Similarly, the driving circuit for simultaneously driving three-color bistable liquid crystals of the present invention also can be employed as a data voltage driving circuit of an active matrix three color bistable liquid crystal display device.

BRIEF DESCRIPTION OF THE DRAWINGS

FIG. 1 is a schematic diagram of a conventional passive matrix three color cholesterol liquid crystal display device;

FIG. 2 is characteristic transfer curves of the reflectance of the cholesterol liquid crystals vs. liquid crystal driving voltages;

FIG. 3 is Table I, showing the scan voltages, data input voltage ranges, liquid crystal driving voltage ranges and unused gray-scale voltage ranges of the different color cholesterol liquid crystals when employing the conventional driving scheme;

FIG. 4 is Table II, showing the scan voltages, data input voltage ranges, liquid crystal driving voltage ranges and unused gray-scale voltage ranges of the different color cholesterol liquid crystals when employing a driving scheme of the present invention;

FIG. 5 is a block diagram of a data voltage driving circuit with level-shift voltage of the present invention;

FIG. 6 is a schematic diagram of a passive matrix three color bistable liquid crystal display device;

FIG. 7A to FIG. 7D is variances of sub-voltage-shift circuits of the present invention;

FIG. 8 is a schematic diagram of another passive matrix three color bistable liquid crystal display device; and

FIG. 9 is a block diagram of a driving circuit capable of simultaneously driving three-color bistable liquid crystals of the present invention.

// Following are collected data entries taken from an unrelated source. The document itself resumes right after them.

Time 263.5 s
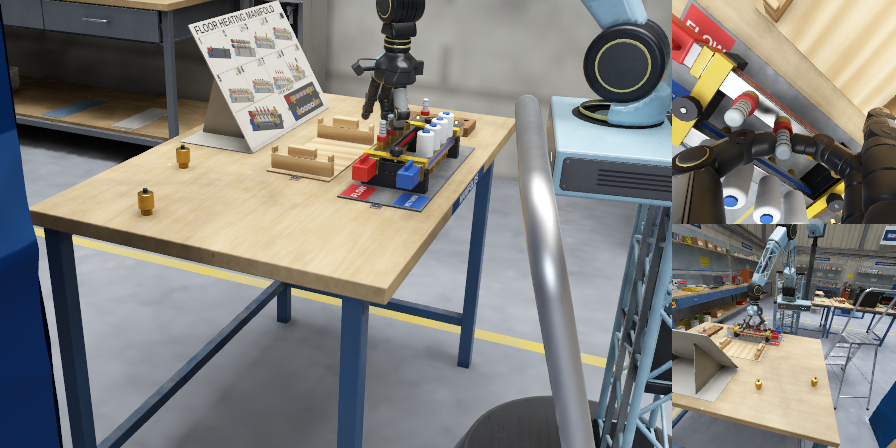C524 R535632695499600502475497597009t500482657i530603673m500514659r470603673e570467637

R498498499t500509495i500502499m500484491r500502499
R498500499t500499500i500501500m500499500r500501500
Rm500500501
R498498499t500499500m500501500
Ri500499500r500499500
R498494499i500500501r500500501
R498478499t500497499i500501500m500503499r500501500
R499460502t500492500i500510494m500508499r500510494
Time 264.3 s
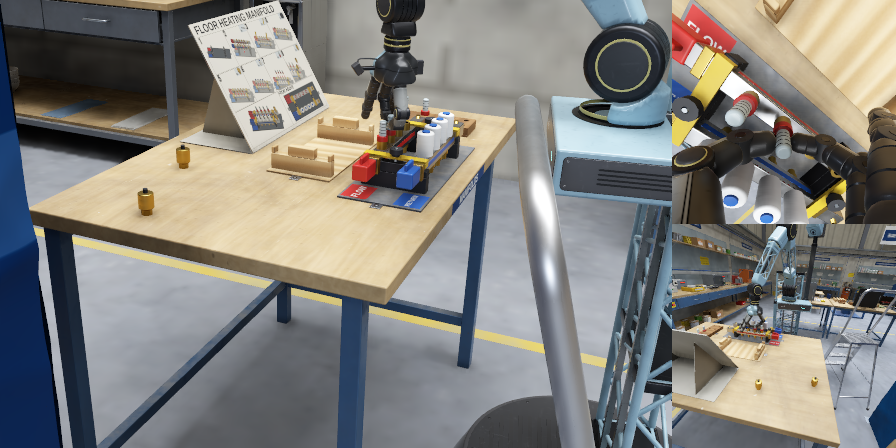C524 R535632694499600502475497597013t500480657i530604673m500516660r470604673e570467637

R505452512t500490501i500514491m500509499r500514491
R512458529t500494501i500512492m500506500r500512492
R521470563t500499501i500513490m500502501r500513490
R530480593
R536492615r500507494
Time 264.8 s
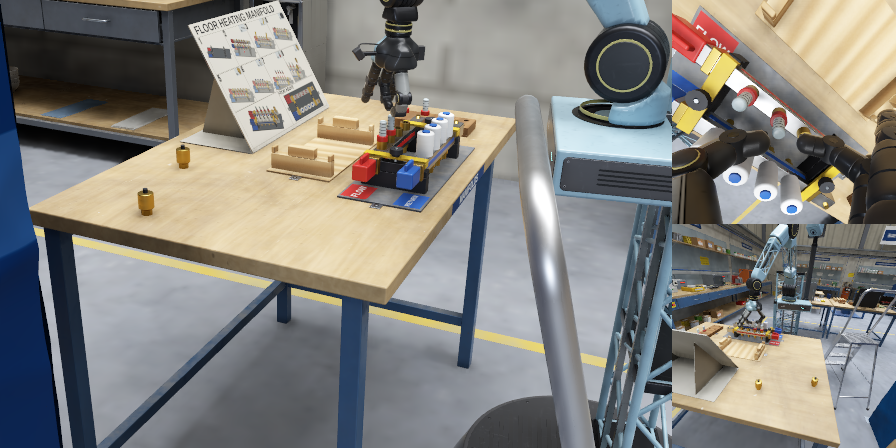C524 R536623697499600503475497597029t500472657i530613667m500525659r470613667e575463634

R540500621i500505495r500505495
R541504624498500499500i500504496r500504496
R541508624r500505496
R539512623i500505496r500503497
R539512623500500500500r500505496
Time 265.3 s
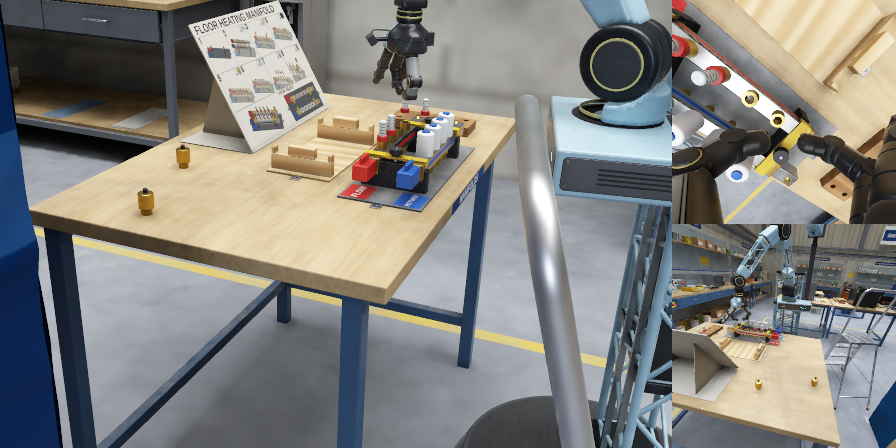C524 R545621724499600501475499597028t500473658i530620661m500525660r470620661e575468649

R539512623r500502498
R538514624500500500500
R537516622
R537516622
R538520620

DETAILED DESCRIPTION OF THE PREFERRED EMBODIMENTS

The present invention provides a driving circuit capable of simultaneously driving three-color bistable liquid crystals, which employs the voltage-shift scheme to compensate the driving voltage section incapable of gray-scale display in the conventional method for driving a bistable liquid crystal display device. Hence, the output voltages applied to the bistable liquid crystal display device of the present invention would not have the voltage section incapable of gray-scale display exist, and the gray-scale display is optimized. The output voltages also can be finely divided to increase the gray-scale numbers so as to maximize the gray-scale display.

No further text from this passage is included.